In sum, the basic stages of big data management and analysis processes can be arranged according to the following steps:
- Collecting data and identifying its various sources and types, and the mechanisms for its transmission and storage.
- Data processing and processing for the analysis process, which includes addressing any deficiencies or errors in the data and determining the mechanisms for correcting them, to be in a standardized form ready for analysis, which is a very important stage, especially in cases of data of an unstructured nature, which requires setting clear criteria for classification and identification of fields and variables. and constants.
- The analysis stage, in which the objectives of the analysis and its method are determined. Here the types of analysis are divided into four types:
- Descriptive analysis (Descriptive analytics): This analysis is interested in identifying the general statistical indicators that describe the data that occurred with the past, and most famous of these indicators (arithmetic average – standard deviation – Total – number – ratios – etc.).
- Investigative analysis (Diagnostic analytics): This analysis examines the causes of the phenomena that occurred and the interrelationships between variables such as the relationship between vapor pressure and temperature, or the relationship between product availability and its price.

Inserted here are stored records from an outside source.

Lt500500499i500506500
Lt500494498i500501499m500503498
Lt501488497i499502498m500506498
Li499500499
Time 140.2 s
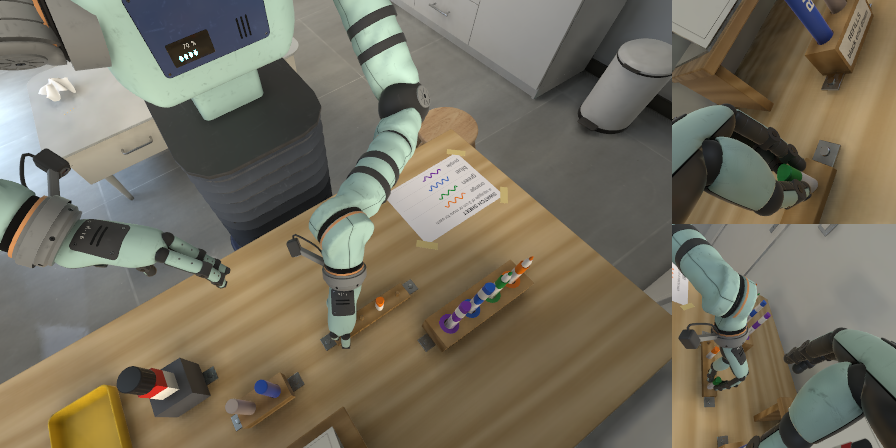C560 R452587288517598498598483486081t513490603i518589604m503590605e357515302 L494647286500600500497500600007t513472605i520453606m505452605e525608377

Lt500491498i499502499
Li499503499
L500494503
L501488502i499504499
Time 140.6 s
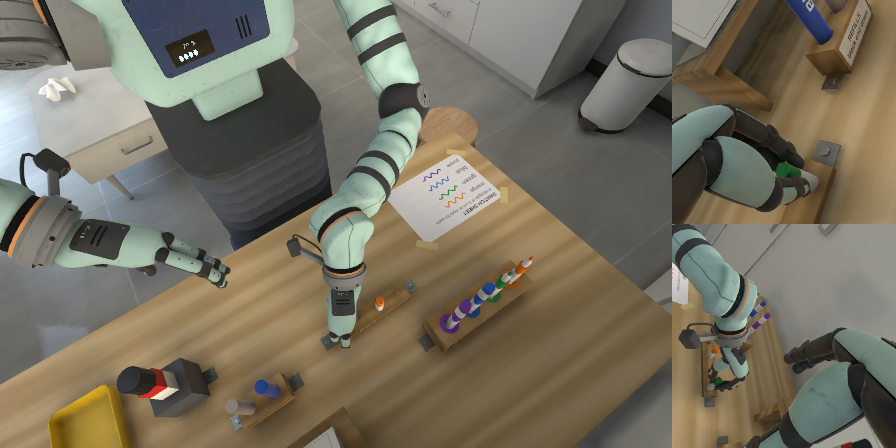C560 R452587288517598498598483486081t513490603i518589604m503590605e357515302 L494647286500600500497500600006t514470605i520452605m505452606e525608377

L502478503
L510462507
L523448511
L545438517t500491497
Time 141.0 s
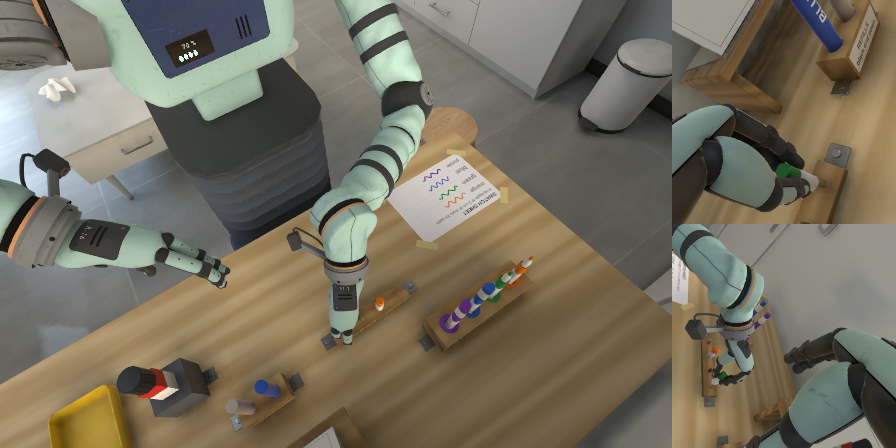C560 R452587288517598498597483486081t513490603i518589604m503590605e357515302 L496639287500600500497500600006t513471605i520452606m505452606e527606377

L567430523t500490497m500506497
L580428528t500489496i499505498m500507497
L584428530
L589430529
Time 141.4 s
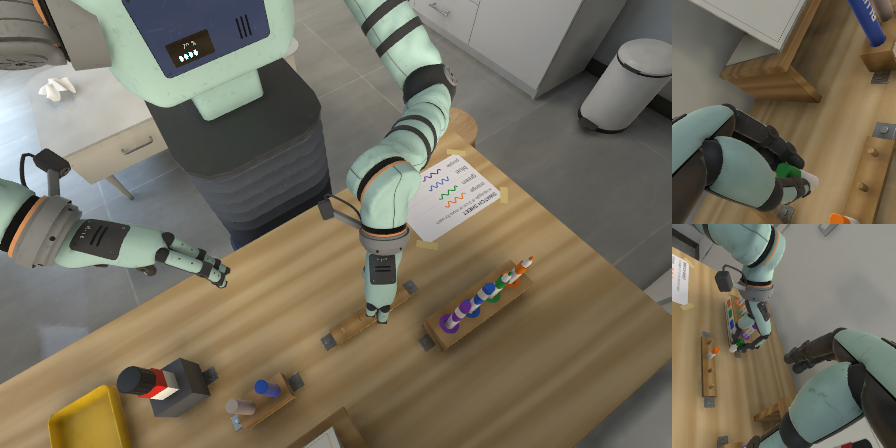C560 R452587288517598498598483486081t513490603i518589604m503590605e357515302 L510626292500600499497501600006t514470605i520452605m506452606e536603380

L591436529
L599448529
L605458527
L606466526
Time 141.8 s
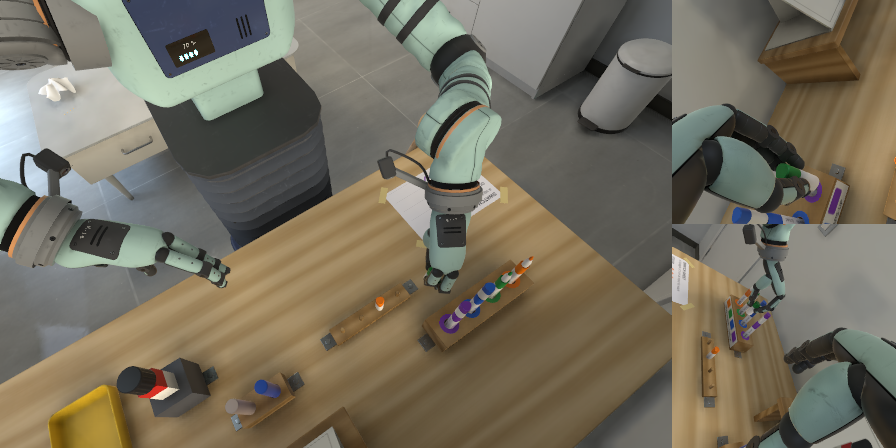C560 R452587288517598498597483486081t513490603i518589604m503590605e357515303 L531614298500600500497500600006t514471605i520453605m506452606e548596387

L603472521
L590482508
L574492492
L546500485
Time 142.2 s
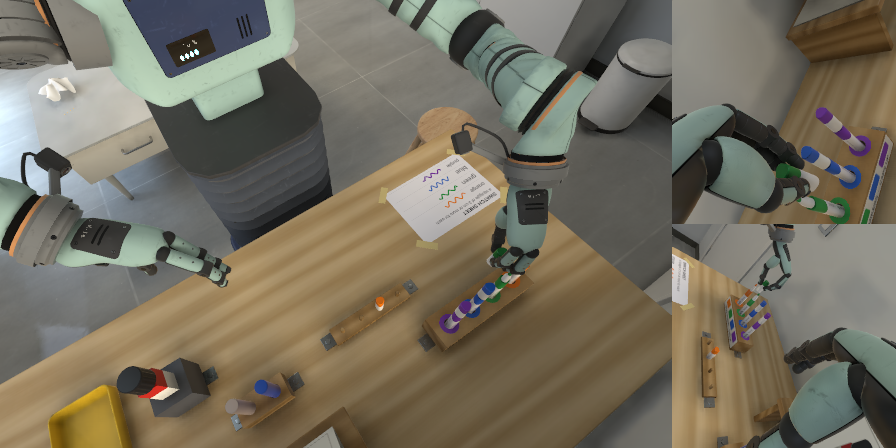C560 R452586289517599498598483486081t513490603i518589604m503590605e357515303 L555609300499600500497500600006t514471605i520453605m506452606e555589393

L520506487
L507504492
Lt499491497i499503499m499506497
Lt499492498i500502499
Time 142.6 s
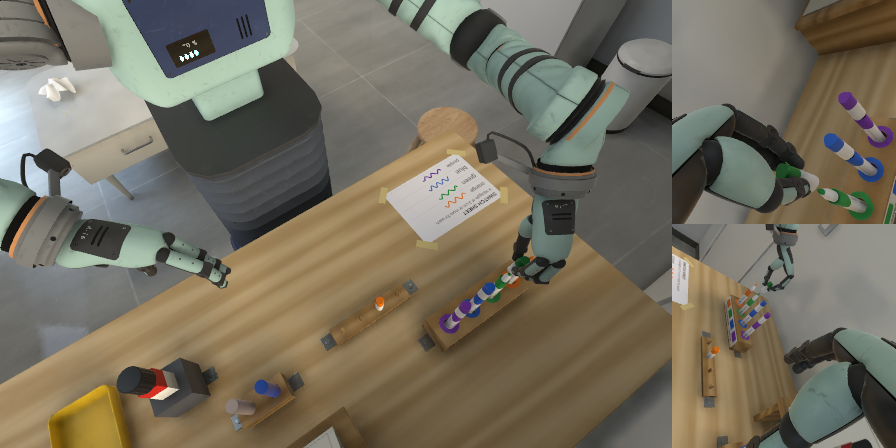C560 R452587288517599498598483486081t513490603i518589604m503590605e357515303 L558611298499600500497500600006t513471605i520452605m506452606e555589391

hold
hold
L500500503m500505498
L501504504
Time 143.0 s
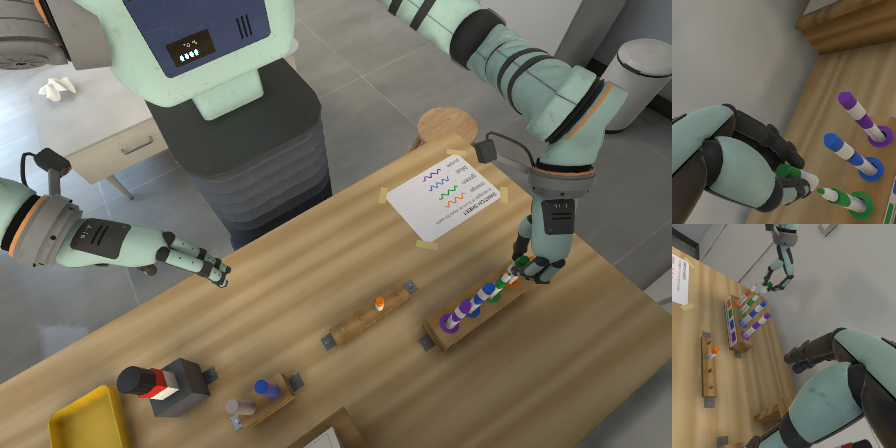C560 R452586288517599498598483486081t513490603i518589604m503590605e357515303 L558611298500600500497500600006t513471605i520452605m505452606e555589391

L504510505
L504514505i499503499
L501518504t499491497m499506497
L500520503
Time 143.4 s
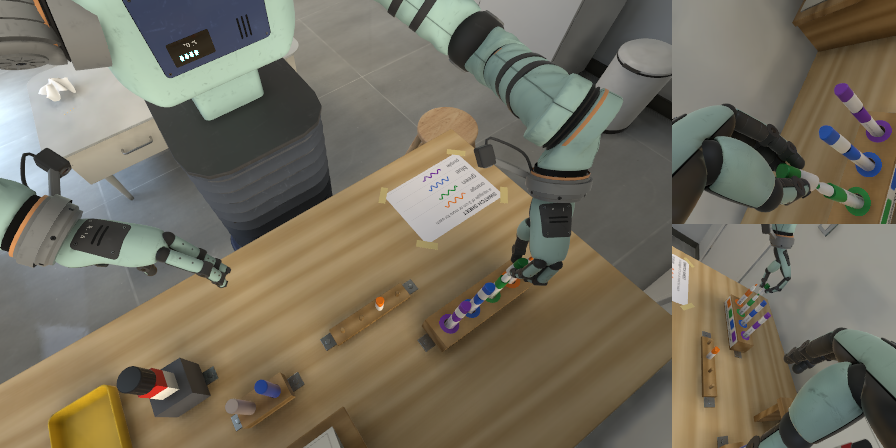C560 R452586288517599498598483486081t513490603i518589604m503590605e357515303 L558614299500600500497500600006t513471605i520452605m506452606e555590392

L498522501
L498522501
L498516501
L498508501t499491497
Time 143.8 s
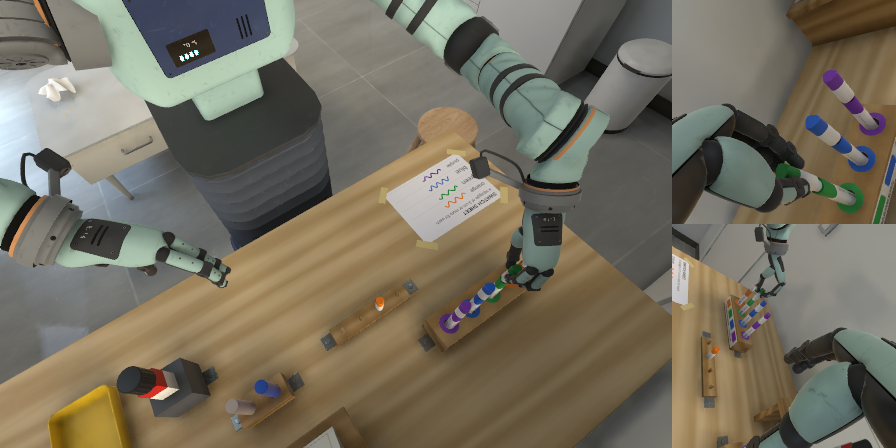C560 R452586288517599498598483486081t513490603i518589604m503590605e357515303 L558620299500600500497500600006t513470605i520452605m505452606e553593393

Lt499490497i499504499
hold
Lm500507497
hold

- Predictive Analysis (Predictive Analytics): This type of analysis tries to understand the nature of relationships between variables to each other and to develop its operational model in the sports image, and then can predict future outcomes before they occur. This analysis is closely related to machine learning.
- Default Analysis (Prescriptive Analytics): This combines analysis between the analyzes and predictive survey puts hypothetical solutions for future predictions. This analysis is closely related to artificial intelligence techniques.
- The implementation phase , in which the knowledge extracted from the data is transferred to the service of the decision maker, and this decision may be instantaneous and the machine can implement it directly, such as the decision made by artificial intelligence while driving a self-driving car.